Le dimanche s'invite dans le PLF SS 2009

Ce vendredi 310 octobre, l’Assemblée Nationale débattait du projet de loi de financement de la sécurité sociale pour 2009 (PLF SS 2009).

Au cours de ce débat s’est invité le travail du dimanche, avec les interventions notamment de Jacqueline Fraysse, Pierre Gosnat, Jean Gaubert.

Toutes les félicitations du CAD à ces députés défenseurs du principe du repos dominical !

Jacqueline Fraysse :

« Si cette proposition de loi est adoptée, les préfets pourront autoriser tous les magasins situés dans les zones d’attractivité commerciale exceptionnelle des Bouches-du-Rhône et d’Île-de-France à ouvrir le dimanche, et ce pour cinq ans. Il s’agit tout bonnement de légaliser les ouvertures illégales qu’on y pratique déjà depuis des années, rien de moins… « 

Pierre Gosnat :

« Nul n’est en mesure d’affirmer que l’ouverture des magasins le dimanche ait contribué à relancer l’économie. Le problème qui se pose à nous n’est pas de savoir s’il faut étendre les horaires de travail, mais de faire en sorte que les ménages aient le pouvoir d’achat nécessaire pour consommer.

Dans nos villes, peut-être plus encore en province qu’en région parisienne, l’ouverture des grands magasins le dimanche fait considérablement souffrir les commerces de proximité.

Par ailleurs, à qui fera-t-on croire qu’il appartiendra aux salariés de décider, en tout liberté, s’ils veulent ou non travailler le dimanche ? Ils y seront obligés, au risque de déstructurer leur vie de famille et leur vie sociale. »

Jean Gaubert :

Essayer de faire croire aux gens qu’ouvrir les magasins le dimanche augmenterait leur pouvoir d’achat, c’est vraiment extraordinaire ! Les prix seraient-ils moins élevés le dimanche ? Bien sûr que non, puisque, ce jour-là, heureusement, on doit payer davantage les salariés – pour combien de temps encore, je ne le sais pas.

En revanche, une telle ouverture pourrait provoquer de véritables déplacements de la consommation. Ce n’est pas pour rien que nos collègues dont la circonscription est à proximité de la zone commerciale de Plan-de-campagne se battent : à l’évidence, il s’est créé là un pôle de consommation, au détriment des autres villes de la région. On ne consommera donc pas davantage, mais on consommera ailleurs.

Ensuite, il s’agit de savoir quelle société nous voulons promouvoir.
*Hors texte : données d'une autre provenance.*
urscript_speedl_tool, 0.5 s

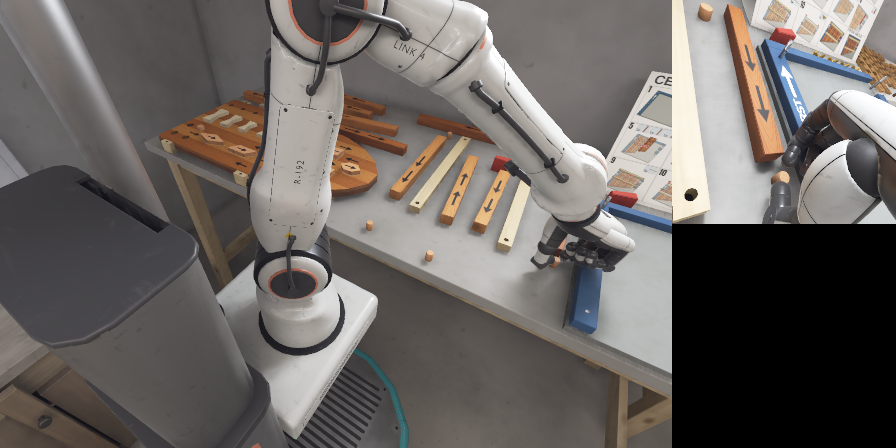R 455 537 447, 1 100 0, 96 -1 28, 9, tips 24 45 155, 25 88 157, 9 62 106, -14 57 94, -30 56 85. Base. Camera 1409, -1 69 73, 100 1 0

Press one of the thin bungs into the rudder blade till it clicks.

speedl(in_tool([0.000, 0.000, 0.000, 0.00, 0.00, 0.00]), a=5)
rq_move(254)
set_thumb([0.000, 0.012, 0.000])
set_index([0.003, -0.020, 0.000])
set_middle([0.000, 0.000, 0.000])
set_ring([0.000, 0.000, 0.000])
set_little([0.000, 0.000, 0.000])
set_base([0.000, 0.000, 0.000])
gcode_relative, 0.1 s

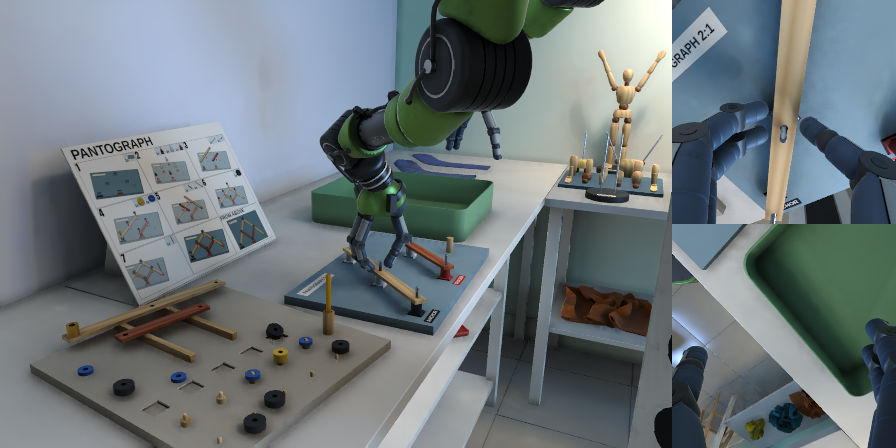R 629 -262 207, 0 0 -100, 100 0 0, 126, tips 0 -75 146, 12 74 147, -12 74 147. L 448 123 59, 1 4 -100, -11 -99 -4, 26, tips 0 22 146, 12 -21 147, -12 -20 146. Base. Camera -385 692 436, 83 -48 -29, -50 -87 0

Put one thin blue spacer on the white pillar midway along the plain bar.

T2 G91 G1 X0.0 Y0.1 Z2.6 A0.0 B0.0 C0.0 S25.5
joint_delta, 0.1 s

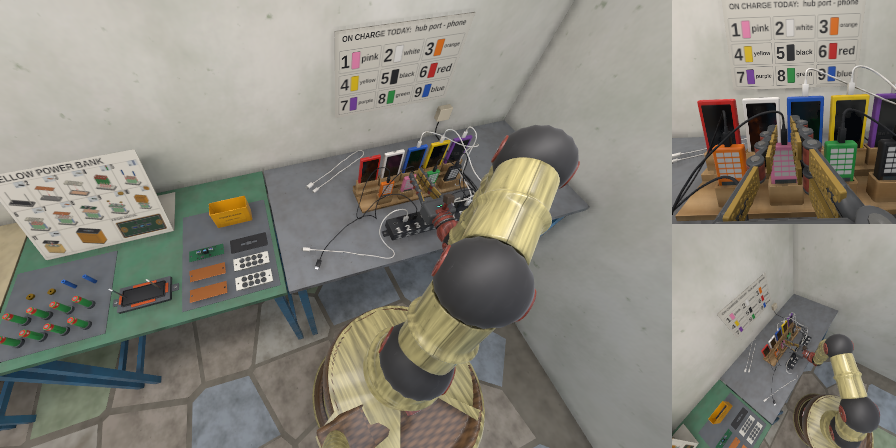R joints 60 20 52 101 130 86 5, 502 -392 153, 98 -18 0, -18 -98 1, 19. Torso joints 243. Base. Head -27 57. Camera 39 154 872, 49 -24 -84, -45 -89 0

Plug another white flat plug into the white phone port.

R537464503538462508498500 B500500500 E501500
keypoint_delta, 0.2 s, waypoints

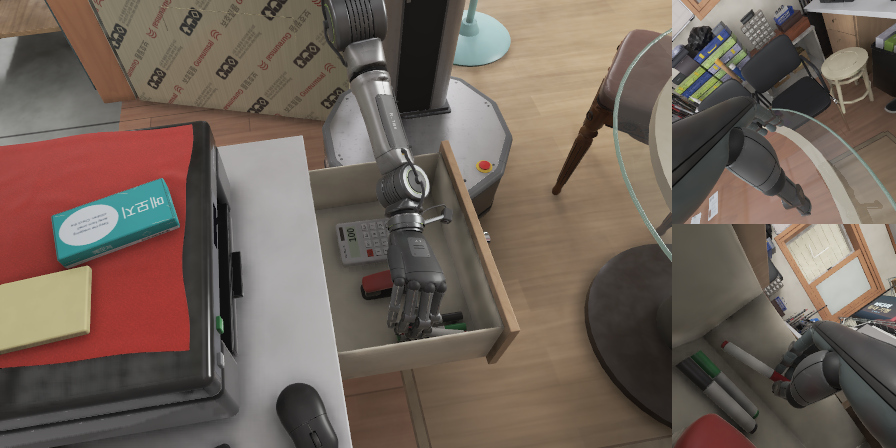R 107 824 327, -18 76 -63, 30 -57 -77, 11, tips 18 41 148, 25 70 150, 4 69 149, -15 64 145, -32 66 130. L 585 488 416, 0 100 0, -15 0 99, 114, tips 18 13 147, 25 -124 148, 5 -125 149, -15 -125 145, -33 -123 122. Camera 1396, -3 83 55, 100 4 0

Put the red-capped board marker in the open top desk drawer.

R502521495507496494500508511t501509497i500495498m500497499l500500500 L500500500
Est-ce une société de seule consommation, ou une société dans laquelle les jeunes pourront avoir d’autres loisirs que celui de lécher les vitrines en enviant leur contenu ?

Enfin, pensez-vous qu’il soit bon que des mères de famille – parce que ce sont souvent elles qui travaillent dans les commerces – soient obligées de travailler sept jours sur sept, avec de surcroît des coupures et des allers et retours ? Croyez-vous que c’est ainsi qu’on réglera les problèmes sociaux ?

 

Transcription des échanges sur le lien lire la suite, ou sur le site de l’Assemblée Nationale.

 

 

Mme Jacqueline Fraysse. [… au cours de la discussion de l’art 71 du PLF SS 2009] la loi réalisant votre rêve libéral de dérogation au travail dominical est d’ores et déjà écrite et fera l’objet, à la demande du Président de la République, d’une niche parlementaire attribuée au groupe UMP afin d’anticiper sa discussion ! Est-ce ainsi qu’il conçoit le renforcement des droits du Parlement, alors même que l’ordre du jour de l’Assemblée est déjà saturé ?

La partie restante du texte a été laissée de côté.